Recherche FFJ Research Statement Akira TAKEISHI

Akira TAKEISHI


Inter-firm Division of Labor in the Japanese Auto Industry at a Crossroads: Where Have Some (not All) Keiretsu Gone?




Research Question

Since Coase’s (1937) seminal work, many researchers in a variety of fields, including economics, sociology, and management, have addressed how the boundaries of the firm are determined and why. The auto industry has served as one of the most investigated empirical fields, and the case of Japan has drawn a special attention due to its success in the international competition and its characteristics in, among others, supplier management.

A primary focus has been put on a particular relationship that we have observed between Japanese OEMs and their suppliers ── long-term, close, and trust-based relationship often involving financial and personnel ties. Yet, whether such relationship, which we call “keiretsu” relationship, has contributed to the OEM’s competitiveness or not remains disputed among researchers as well as practitioners.

Traditionally, many studies claimed that keiretsu relationship with suppliers played a significant role for Japanese OEMs’ competitiveness in manufacturing and product development. Such argument stimulated broad interests in long-term relationship between firms or, more generally, a hybrid mode between hierarchy and market (Powell, 1990).

More recently, however, views on keiretsu have been changed significantly, since Japanese economy stumbled in the early 1990s. Keiretsu, once heralded as one of Japanese competitive weapons, has been accused as a source of failure since the mid-1990s (Cusumano and Westney, 2010). Strong tie is regarded as Japan’s weakness in the international competition (Lincoln, 2011). As empirical evidence for such argument, keiretsu relationship was indeed dismantled at some Japanese OEMs, particularly at Nissan and Mazda. Yet, to make this issue complicated and unsettled, some OEMs have maintained keiretsu, particularly at Toyota and Honda. It suggests that not all keiretsu are created equal.
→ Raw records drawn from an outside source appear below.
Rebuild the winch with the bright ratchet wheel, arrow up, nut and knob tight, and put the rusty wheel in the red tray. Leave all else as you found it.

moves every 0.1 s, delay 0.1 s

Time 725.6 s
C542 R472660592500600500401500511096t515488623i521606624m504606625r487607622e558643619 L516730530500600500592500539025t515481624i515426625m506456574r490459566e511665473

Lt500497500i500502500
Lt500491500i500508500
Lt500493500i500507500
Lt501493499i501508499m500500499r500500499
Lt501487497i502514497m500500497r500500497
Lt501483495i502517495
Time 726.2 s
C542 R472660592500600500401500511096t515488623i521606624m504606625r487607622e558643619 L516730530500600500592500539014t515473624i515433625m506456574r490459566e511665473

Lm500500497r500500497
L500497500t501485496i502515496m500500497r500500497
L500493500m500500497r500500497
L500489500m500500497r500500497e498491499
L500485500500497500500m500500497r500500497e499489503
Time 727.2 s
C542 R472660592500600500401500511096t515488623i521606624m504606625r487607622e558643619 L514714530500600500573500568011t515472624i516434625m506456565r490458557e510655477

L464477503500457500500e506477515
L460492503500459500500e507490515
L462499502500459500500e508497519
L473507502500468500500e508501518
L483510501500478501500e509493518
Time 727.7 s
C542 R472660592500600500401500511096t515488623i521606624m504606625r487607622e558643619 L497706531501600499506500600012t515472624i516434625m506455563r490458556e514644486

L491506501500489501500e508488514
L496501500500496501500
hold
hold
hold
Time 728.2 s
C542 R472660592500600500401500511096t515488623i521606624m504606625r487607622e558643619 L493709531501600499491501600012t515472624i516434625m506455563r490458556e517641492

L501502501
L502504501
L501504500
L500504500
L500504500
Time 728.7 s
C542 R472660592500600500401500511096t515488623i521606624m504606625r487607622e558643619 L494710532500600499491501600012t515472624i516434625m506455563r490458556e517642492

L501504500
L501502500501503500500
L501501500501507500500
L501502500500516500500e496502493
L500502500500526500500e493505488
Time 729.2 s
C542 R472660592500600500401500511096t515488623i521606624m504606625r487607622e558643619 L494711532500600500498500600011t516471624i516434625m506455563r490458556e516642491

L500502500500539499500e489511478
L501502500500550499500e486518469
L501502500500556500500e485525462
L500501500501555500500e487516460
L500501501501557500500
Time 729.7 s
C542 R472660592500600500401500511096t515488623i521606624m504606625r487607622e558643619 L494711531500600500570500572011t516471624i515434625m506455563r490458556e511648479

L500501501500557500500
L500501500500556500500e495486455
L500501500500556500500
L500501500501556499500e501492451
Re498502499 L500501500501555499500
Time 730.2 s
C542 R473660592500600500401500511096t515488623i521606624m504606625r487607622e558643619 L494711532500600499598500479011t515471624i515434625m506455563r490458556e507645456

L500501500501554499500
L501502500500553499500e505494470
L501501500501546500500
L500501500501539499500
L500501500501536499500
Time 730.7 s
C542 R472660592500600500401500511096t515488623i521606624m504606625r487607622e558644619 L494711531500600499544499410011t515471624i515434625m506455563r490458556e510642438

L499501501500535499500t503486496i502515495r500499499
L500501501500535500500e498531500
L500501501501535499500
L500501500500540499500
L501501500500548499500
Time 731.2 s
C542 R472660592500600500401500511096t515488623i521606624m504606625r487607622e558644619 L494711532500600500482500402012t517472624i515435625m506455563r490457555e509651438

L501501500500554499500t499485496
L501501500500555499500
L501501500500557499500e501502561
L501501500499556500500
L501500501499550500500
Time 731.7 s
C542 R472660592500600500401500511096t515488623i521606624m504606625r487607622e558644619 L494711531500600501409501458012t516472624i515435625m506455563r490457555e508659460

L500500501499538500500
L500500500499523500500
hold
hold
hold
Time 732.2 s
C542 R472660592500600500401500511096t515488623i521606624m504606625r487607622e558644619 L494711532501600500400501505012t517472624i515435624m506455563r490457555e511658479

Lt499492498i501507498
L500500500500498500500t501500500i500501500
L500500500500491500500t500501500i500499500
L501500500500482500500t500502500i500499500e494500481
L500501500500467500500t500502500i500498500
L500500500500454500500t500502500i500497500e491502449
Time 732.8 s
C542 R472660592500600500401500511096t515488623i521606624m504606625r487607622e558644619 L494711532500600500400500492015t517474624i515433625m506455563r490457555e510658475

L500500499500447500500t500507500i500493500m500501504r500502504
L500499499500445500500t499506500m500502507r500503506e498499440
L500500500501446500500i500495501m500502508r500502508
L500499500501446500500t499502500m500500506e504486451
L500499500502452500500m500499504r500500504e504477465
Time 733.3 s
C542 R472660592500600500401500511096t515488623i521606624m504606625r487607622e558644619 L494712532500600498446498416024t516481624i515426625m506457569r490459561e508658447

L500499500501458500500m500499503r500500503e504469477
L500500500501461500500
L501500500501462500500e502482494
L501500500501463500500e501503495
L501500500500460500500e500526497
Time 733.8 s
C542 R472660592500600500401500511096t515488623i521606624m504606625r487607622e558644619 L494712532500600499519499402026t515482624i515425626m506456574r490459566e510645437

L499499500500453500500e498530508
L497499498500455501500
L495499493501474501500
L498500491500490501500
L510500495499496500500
Why have some keiretsu disappeared in the Japanese auto industry? Why have some others survived? What have decided the destiny of keiretsu between disappeared and survived? This research, which is jointly conducted with Tetsuya Kikutani, Yoshihisa Noro, and Ryuichi Nakamoto, addresses these questions empirically.
 
Our Previous Research

This research is the second phase of our research project to explore the determinants of firm boundaries in the Japanese auto industry. Previously, in the first phase, our research empirically investigated what determined the firm boundaries in the Japanese auto industry. A frequently cited empirical paper on firm boundaries in the auto industry is Monteverde and Teece (1982). They demonstrated that transaction cost, measured by engineering efforts and firm specificity to design components, did indeed matter for the vertical integration decision by OEMs (GM and Ford) in the U.S auto industry. Drawing on quantitative data sets we have built up on the Japanese auto industry, our previous study replicated their analysis and extended it in two directions in order to better understand what determines firm boundaries.

First, for the dependent variable, we adopted more diversified choices of firm boundaries. Rather than the simple “make or buy (hierarchy or market)” choices, we examined four choices of component procurement sources: in-house production, own keiretsu suppliers, other OEMs’ keiretsu suppliers, and independent suppliers. Second, for independent variables, we introduced a set of new variables in addition to transaction cost. Our study demonstrated that not only transaction cost but also product architecture, scale economy, and dual economy did matter in determining firm boundaries among the four choices of procurement sources in the Japanese auto industry (Nagaoka, Takeishi, and Noro 2007, 2008).

Building upon this research outcome, which confirmed that our analytical framework could explain the firm boundaries in the Japanese auto industry, we have moved to the current (second) phase of our research, as described above.
 
Empirical Data

The primary data set for this research, in both the first and second phases, is a set of panel data on how much (in volume) each of seven Japanese OEMs procured each of the 54 components from which suppliers over thirty years, once every three years from 1984 to 2016.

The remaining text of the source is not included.